Reward well-behaved bursts with a token bucket

When
Tenants have legitimately bursty traffic (batch jobs, expensive queries) that a flat per-second window would unfairly punish.
AWS
A Redis hash per tenant (tokens, last_refill) refilled lazily in Lua at rate r up to cap b; bill expensive operations (e.g.

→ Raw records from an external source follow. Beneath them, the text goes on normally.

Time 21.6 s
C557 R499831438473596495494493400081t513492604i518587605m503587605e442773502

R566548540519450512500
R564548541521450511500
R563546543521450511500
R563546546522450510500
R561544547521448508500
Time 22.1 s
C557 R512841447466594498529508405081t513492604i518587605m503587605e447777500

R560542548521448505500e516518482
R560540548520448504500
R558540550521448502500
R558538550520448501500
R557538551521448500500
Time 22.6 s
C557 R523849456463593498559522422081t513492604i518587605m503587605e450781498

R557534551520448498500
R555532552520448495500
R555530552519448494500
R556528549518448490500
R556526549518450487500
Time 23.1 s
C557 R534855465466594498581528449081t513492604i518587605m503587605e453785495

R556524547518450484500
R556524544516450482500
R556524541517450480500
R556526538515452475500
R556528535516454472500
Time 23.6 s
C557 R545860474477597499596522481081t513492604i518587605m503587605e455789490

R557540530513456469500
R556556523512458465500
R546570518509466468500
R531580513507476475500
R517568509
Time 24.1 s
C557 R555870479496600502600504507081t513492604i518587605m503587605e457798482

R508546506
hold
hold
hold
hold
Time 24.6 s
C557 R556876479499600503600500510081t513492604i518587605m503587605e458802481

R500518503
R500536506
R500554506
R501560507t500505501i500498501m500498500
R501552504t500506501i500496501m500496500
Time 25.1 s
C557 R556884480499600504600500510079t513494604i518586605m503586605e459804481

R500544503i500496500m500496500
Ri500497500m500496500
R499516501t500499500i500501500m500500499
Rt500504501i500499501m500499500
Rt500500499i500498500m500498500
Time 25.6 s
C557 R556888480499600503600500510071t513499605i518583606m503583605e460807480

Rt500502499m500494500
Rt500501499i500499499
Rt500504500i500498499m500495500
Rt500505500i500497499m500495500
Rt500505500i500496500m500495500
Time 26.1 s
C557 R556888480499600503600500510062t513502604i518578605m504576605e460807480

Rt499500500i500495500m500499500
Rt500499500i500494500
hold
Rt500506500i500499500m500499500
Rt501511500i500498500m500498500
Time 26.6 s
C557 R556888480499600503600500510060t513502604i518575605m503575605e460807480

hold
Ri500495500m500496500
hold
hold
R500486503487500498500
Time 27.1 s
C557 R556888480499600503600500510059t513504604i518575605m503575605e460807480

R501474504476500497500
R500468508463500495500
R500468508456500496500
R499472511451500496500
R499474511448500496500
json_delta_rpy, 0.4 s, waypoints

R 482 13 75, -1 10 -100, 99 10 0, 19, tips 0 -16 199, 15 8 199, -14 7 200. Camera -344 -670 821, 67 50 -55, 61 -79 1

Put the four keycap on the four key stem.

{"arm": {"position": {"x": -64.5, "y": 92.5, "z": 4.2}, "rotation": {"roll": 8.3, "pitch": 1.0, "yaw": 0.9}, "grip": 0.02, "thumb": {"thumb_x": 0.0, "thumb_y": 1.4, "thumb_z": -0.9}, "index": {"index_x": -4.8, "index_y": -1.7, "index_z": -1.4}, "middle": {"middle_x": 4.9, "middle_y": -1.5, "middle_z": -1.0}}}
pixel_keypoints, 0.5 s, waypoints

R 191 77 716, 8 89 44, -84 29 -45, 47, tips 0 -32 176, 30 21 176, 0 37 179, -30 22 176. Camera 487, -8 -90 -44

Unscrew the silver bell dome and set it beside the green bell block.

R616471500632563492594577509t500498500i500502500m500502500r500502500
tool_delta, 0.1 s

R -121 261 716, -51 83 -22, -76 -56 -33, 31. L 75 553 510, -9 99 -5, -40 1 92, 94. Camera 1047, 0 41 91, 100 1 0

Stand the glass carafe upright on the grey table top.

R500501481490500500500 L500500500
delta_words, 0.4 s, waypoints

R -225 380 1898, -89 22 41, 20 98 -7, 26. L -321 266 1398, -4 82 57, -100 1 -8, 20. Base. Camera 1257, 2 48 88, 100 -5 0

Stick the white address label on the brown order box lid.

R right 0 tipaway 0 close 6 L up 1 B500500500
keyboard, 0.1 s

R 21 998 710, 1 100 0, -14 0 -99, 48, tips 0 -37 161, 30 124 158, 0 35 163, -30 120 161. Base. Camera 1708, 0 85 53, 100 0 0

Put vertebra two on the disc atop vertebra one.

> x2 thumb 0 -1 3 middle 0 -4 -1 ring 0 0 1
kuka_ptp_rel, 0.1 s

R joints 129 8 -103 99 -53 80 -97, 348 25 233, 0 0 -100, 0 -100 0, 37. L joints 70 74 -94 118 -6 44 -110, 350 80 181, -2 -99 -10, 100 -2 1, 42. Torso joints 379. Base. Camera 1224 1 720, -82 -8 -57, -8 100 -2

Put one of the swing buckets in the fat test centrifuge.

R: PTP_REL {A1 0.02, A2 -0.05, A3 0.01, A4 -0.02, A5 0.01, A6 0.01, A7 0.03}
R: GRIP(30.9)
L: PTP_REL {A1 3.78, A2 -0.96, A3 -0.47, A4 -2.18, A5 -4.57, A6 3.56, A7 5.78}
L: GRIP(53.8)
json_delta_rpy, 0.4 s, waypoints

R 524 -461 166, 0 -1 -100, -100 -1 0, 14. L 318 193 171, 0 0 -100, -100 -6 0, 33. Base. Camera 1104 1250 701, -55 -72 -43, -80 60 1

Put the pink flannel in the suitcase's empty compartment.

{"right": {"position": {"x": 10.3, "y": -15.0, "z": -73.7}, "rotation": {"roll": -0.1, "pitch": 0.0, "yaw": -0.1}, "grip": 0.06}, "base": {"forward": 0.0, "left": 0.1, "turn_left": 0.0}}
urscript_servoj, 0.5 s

GraphQL query cost) as more tokens.
Trade-off
You allow bursts up to b above the sustained rate, and must use integer/server-clock arithmetic to avoid float drift and clock-skew bugs, versus the perfectly smooth output of a leaky bucket.
coordination

Limit per cell, accept bounded over-counting

When
A globally exact counter would need a cross-region synchronization point whose round-trip exceeds your entire latency budget.
AWS
Run an independent ElastiCache cluster per cell; a single control-plane authority computes per_cell_limit = global_limit / active_cell_count from a DynamoDB cell-registry and republishes on cell join/leave; pin clients to scaleReads:'master' and assert ROLE=primary on startup (never read replicas — stale = silent bypass).
Trade-off
A tenant balanced across C cells can consume up to C-times their global limit only within the recompute window (alarm at 1.5x, page at 3x), in exchange for local sub-millisecond hops and a cell-scoped blast radius.
rate-limiting

Counter-shard the whale tenants within a cell

When
Hash-tagging pins a tenant's keys to one slot for atomicity, but a single very-high-rate tenant then drives all its EVALs to one shard and saturates it while others sit idle.
AWS
For tenants above an ops threshold, split the key into M sub-keys ({rl:t:s0}..{rl:t:sM-1}) on ElastiCache, route each request to a random sub-shard, and sum the approximate sub-counts.
Trade-off
An extra over-count on whale tenants (the same approximation accepted at the cell level, one level down) in exchange for spreading their load off a single hot slot; the common tenant stays exact.
coordination

Fail open with a local backstop and a circuit breaker

When
The shared rate-limit store can fail or slow down, and a limiter bug must never reject legitimate paying traffic — but going fully open invites abuse during the outage.
AWS
On ElastiCache error/timeout, allow and emit a metric; keep WAF/usage-plan throttles as the volumetric floor that survives a Redis outage; size the in-process backstop bucket as tenant_limit / current_healthy_instances (from EDS) with a hard ceiling; trip a circuit breaker on sustained errors and recover half-open with U(0, 0.2*cooldown) jitter and a single probe.
Trade-off
Brief over-allowance during failover and coarser enforcement in degraded mode, bounded by the edge floor so induced-Redis-failure can't become unbounded pass-through, in exchange for never blocking real customers when the limiter is sick.
coordination

Distribute quota config without a single-coordinator freeze

When
Live config (per-tenant limits) is distributed from a store to many stateless deciders; a single Streams->Lambda->push path can stall (iterator lag, poison record, fan-out storm) and freeze all tenants on stale limits.
AWS
DynamoDB Streams triggers a reserved-concurrency Lambda (DLQ + BisectBatchOnFunctionError, IteratorAge alarm) that publishes one event to SNS; each cell consumes via its own SQS queue; deciders snapshot config from DynamoDB on startup and serve last-known-good on staleness; AppConfig gates staged rollout/rollback.
Trade-off
More moving parts than a direct push, in exchange for bounded fan-out (O(M) publishes + O(N) batched consumers), no forward-progress single point, and a deterministic cold-start config.
coordination

Jitter the reset to defuse the retry stampede

When
Throttled clients all read the same reset timestamp and retry on the same millisecond, turning a transient limit into a self-inflicted synchronized DDoS.
AWS
Return 429 with a jittered Retry-After and prefer no-hard-reset algorithms (sliding window / token bucket); have clients use full-jitter exponential backoff: sleep = min(cap, base*2^n) * U(0,1).
Trade-off
Slightly longer worst-case client wait in exchange for spreading retries across a window instead of concentrating them at a clock boundary.